Comment author: machrider 03 August 2011 12:33:47AM 7 points [-]

Perhaps a better word would have been 'elegant'.

Comment author: jimmy 02 August 2011 11:13:54PM 11 points [-]

Because beauty in design isn't some arbitrary metric different than the good design metric. It's what it feels like when you pattern match to 'good design'.

You might notice your aesthetic tastes in something change once you understand more about their design (I certainly have), and I doubt you'd see so much interest in 'carbon fiber' stickers if carbon fiber weren't associated with strong light high tech stuff.

This 'Art' thing seems to be an obvious counterpoint, but I suspect its just beauty wireheading as a result of goodhearts law.

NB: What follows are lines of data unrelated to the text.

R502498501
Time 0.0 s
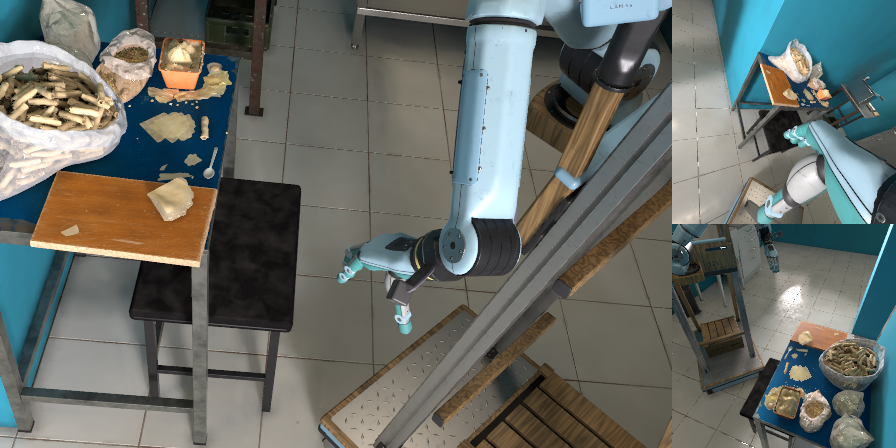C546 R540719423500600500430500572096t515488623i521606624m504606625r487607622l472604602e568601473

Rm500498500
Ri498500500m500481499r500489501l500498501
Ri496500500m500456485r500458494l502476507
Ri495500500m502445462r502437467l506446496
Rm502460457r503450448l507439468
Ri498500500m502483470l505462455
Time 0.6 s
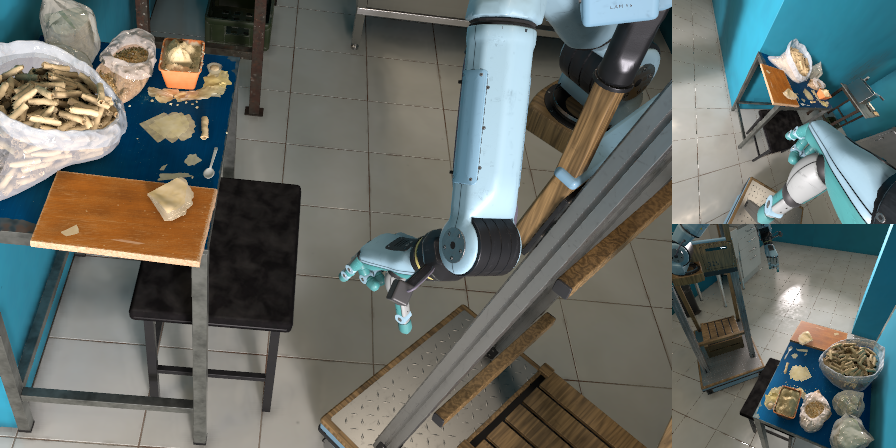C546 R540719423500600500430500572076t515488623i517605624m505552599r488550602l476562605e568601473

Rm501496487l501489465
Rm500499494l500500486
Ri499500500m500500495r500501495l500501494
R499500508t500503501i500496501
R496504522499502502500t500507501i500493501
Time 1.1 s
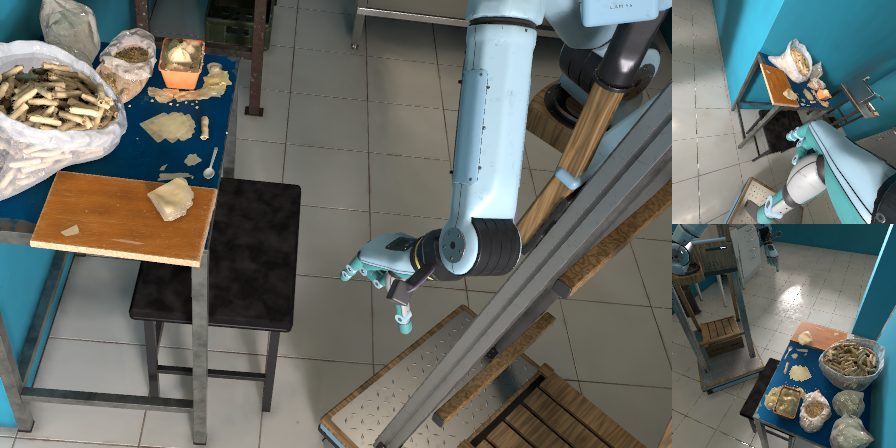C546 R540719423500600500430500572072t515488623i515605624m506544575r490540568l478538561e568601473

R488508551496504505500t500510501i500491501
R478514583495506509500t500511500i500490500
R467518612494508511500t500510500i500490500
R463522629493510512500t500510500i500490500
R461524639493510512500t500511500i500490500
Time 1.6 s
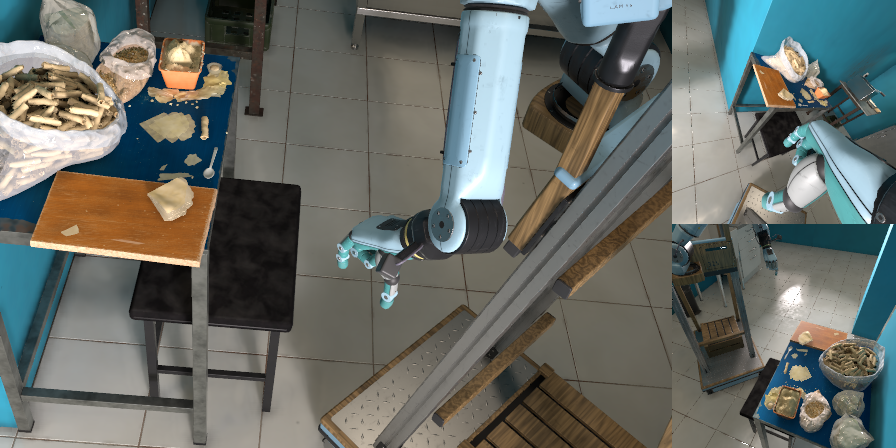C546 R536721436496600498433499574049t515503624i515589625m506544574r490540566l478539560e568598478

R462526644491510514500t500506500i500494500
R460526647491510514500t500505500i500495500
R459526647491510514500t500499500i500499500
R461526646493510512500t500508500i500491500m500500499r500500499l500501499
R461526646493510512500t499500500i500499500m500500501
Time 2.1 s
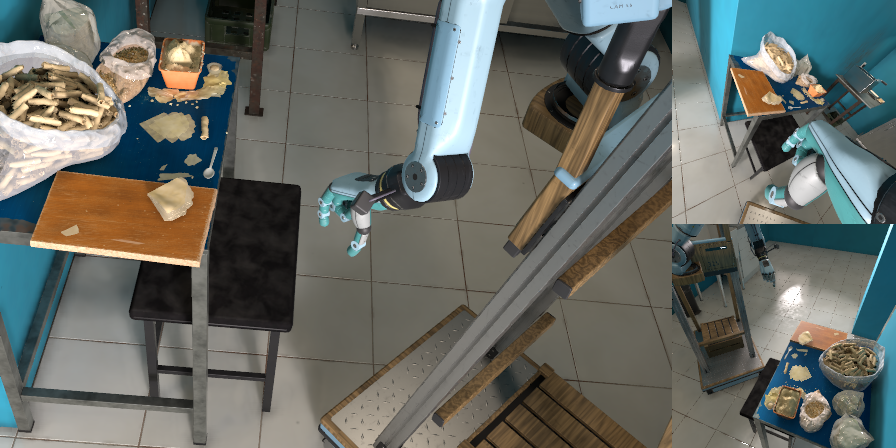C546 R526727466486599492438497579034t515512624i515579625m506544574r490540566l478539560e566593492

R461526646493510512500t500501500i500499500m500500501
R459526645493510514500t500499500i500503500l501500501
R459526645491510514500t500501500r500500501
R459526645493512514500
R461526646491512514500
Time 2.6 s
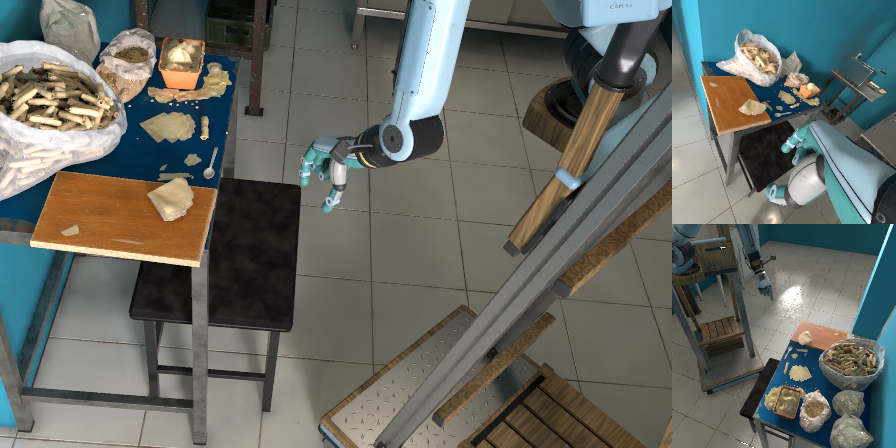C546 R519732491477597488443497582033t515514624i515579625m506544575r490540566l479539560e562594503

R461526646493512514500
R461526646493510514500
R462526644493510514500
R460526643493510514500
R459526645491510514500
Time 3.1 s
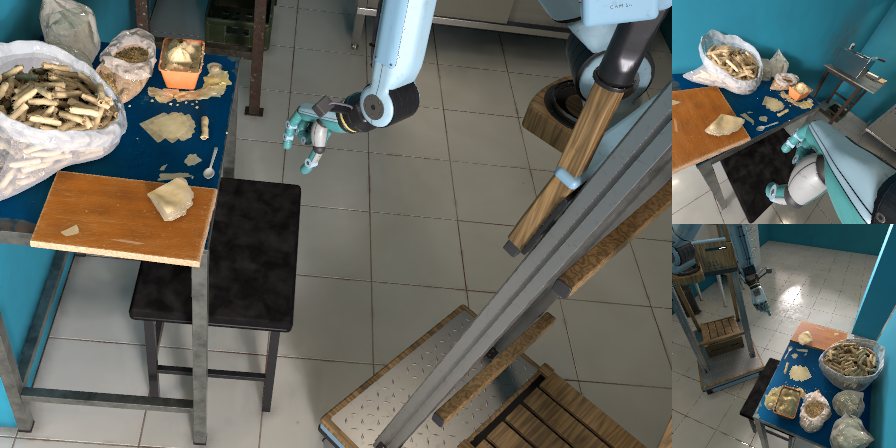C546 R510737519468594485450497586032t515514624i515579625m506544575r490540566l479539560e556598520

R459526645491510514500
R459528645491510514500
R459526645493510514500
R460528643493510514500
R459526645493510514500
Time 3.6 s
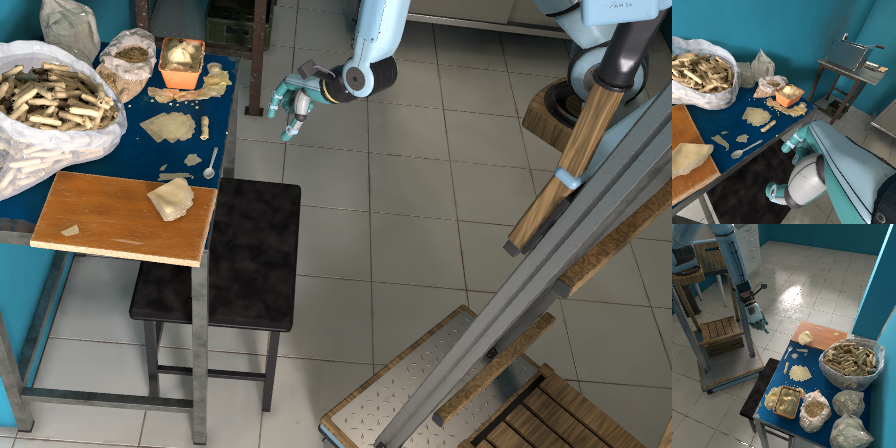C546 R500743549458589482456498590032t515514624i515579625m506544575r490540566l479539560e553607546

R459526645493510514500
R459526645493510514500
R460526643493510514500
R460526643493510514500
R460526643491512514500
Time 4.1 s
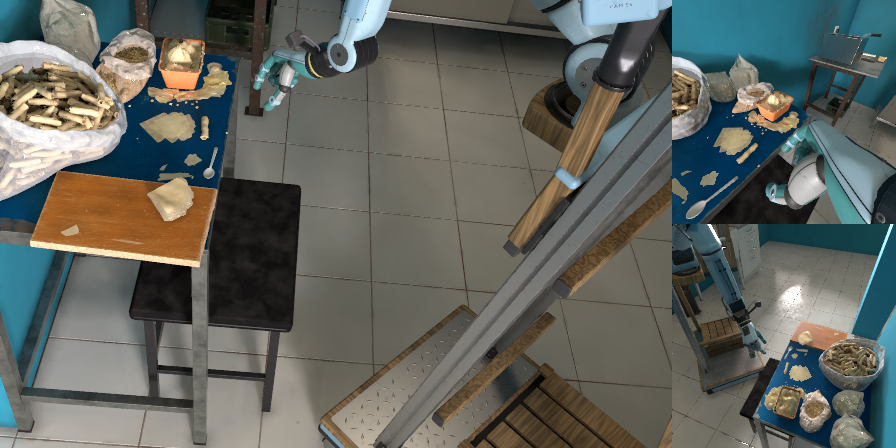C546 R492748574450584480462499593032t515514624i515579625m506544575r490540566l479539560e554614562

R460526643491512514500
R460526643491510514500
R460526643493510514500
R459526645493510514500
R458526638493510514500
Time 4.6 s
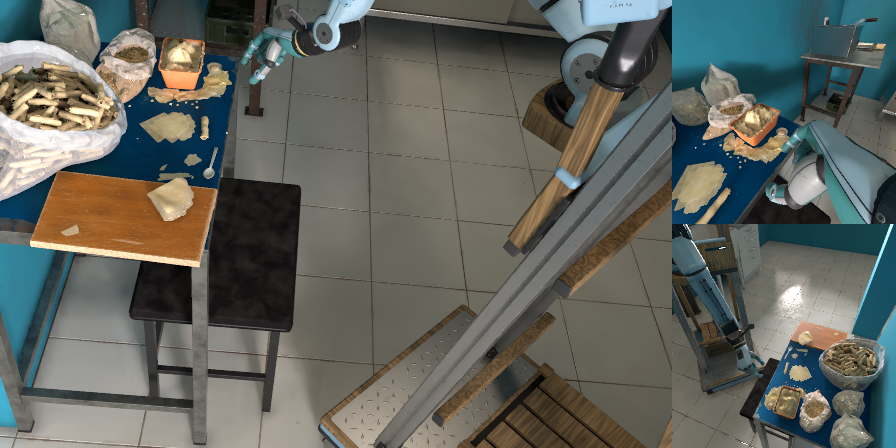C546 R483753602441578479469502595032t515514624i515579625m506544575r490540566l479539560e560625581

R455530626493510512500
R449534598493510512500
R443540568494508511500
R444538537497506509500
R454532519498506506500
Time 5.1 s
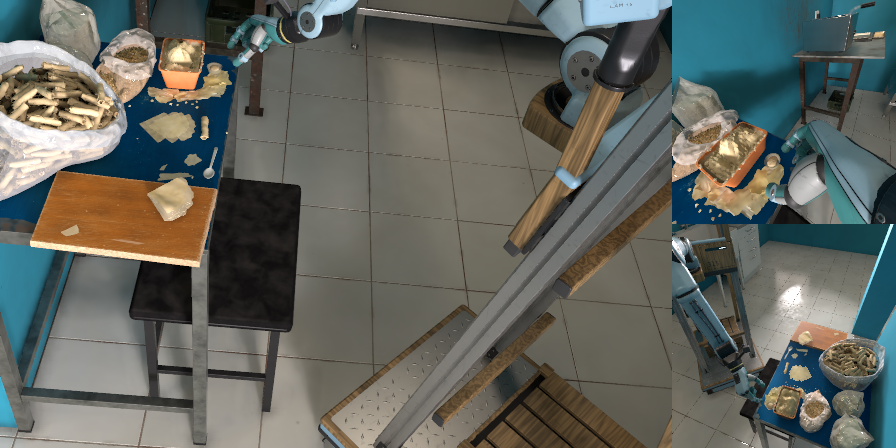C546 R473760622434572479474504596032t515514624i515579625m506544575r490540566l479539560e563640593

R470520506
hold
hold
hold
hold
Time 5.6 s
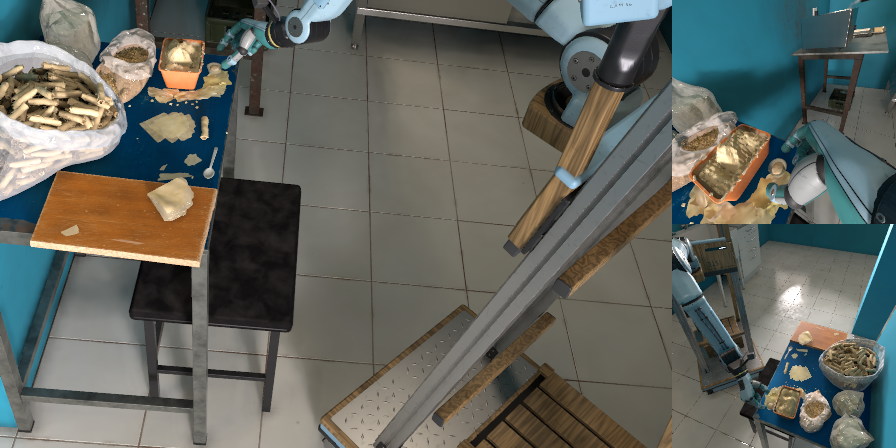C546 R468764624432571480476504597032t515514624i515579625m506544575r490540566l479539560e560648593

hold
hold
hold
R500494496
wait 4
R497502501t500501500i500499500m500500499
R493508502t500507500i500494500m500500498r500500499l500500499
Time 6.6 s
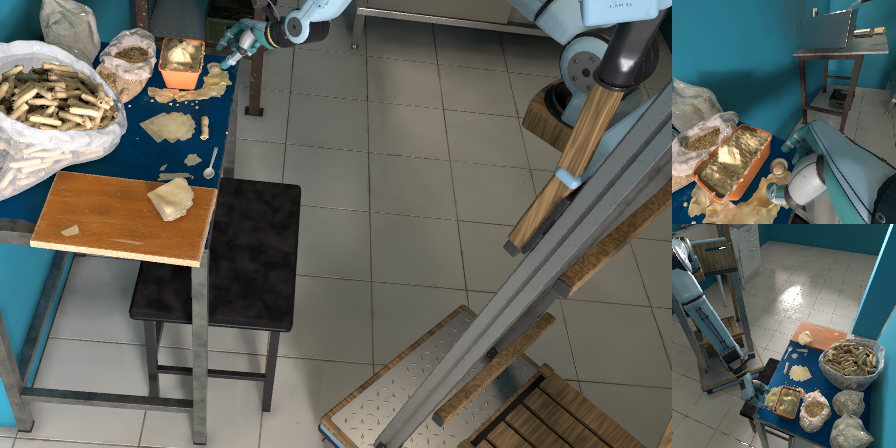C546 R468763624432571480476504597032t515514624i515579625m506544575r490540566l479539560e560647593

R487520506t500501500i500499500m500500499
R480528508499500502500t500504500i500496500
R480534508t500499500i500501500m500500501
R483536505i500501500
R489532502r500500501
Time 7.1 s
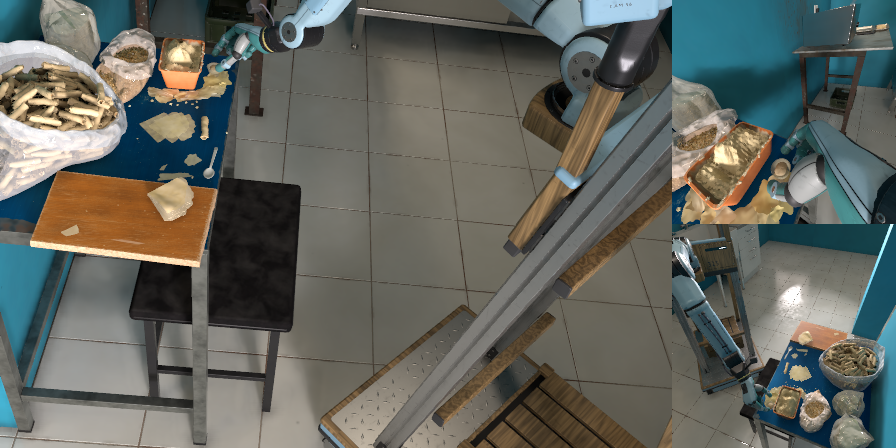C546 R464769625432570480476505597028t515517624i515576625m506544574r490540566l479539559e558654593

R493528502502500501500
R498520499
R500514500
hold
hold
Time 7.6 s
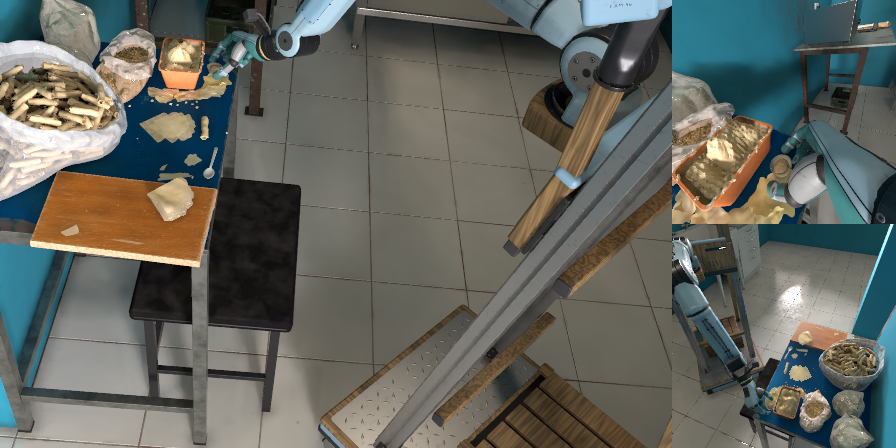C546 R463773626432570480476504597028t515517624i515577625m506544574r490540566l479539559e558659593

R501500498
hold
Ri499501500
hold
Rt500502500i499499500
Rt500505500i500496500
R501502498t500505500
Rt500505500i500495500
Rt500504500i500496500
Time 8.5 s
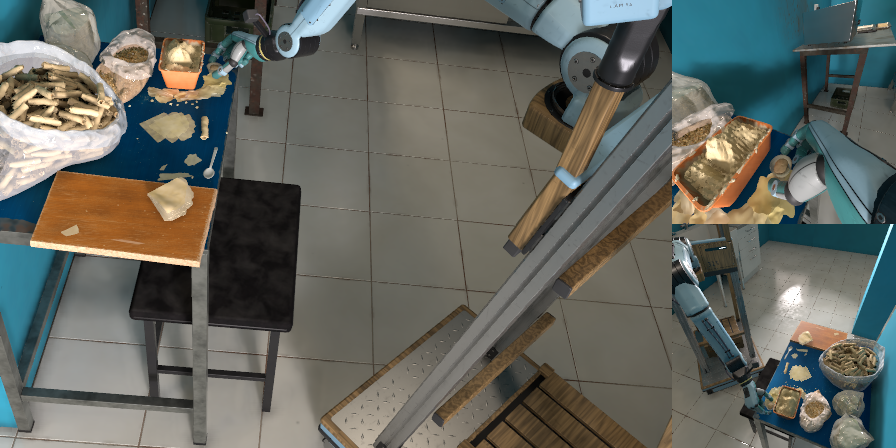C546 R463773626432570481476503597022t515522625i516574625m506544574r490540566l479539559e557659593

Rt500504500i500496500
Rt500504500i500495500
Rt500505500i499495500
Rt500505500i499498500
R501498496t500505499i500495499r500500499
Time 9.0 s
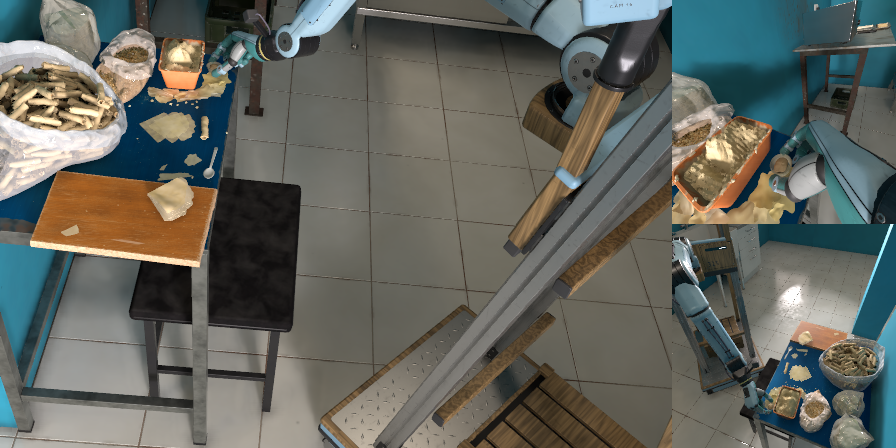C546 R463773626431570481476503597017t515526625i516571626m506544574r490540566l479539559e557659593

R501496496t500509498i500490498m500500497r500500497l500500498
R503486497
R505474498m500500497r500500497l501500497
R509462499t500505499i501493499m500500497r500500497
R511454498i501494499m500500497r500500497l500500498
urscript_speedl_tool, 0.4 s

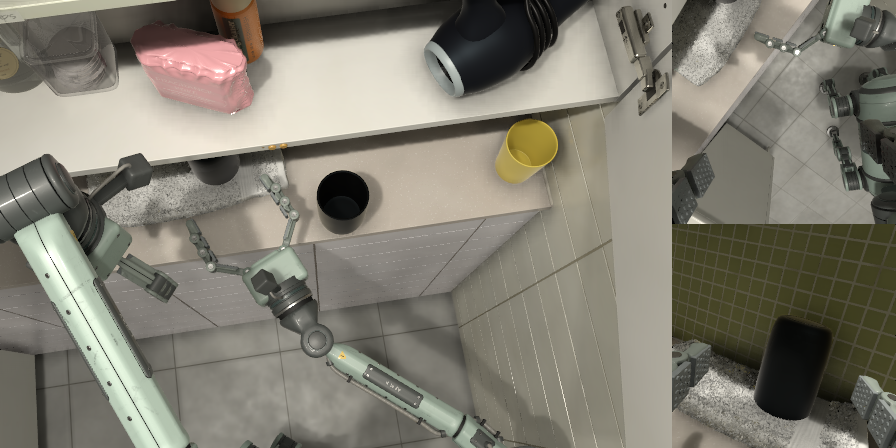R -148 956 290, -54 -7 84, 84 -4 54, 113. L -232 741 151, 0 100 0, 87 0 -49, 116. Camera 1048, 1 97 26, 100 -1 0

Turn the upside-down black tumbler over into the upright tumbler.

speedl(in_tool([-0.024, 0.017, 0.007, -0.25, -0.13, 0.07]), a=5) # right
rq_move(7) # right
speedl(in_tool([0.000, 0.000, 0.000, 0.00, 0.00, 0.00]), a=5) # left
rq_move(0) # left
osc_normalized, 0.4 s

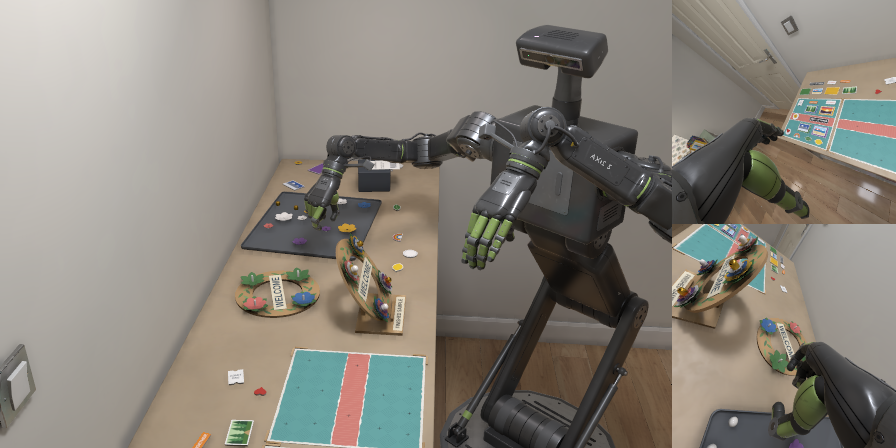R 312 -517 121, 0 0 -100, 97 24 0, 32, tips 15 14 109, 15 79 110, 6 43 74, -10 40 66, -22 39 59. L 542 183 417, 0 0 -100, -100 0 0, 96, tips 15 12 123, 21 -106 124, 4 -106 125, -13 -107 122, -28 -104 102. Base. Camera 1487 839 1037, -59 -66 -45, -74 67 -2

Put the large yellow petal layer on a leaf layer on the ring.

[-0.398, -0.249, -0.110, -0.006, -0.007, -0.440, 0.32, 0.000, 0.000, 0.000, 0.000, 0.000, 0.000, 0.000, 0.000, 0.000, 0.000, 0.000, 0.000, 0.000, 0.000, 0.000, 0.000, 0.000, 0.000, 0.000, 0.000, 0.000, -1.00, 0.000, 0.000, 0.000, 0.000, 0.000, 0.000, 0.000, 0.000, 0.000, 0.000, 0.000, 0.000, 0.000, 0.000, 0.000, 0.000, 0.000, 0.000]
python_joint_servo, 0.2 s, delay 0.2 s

Comment author: DanielLC 06 August 2011 12:06:53AM 4 points [-]

My theory is that art is what happens when the design is to be artistic. For example, there might be books made to entertain people. You can find beauty in how well a book is written to be entertaining. Then you can start writing books specifically for that beauty. Then you find beauty in how well a book is written to be beautiful. Pretty soon, you end up with didactic books that are useless for entertainment, unless you're specifically into the beauty of didactic literature.

Comment author: Arandur 02 August 2011 11:01:13PM 2 points [-]

Because we're preprogrammed to find functionality aesthetically pleasing? Why are mathematical proofs beautiful?

Comment author: Oscar_Cunningham 05 August 2011 05:35:24PM *  1 point [-]

I once asked a similar question (here). jimrandomh's reply was that having to satisfy constraints simply forces you to think harder about the problem, which increases the beauty of your solution. The analogy to wild animals doesn't hold up, which is lucky.

Comment author: [deleted] 02 August 2011 11:05:53PM *  1 point [-]

At this point the spirit of Kant compels me to say purposiveness (Deut. Zweckmässigkeit). Sorry, this isn't a real answer to your question.